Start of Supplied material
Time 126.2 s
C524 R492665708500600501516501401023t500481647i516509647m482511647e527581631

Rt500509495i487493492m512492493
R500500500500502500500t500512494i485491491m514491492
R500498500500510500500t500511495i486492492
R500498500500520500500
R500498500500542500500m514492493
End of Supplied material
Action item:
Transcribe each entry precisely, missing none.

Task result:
Time 126.2 s
C524 R492665708500600501516501401023t500481647i516509647m482511647e527581631

Rt500509495i487493492m512492493
R500500500500502500500t500512494i485491491m514491492
R500498500500510500500t500511495i486492492
R500498500500520500500
R500498500500542500500m514492493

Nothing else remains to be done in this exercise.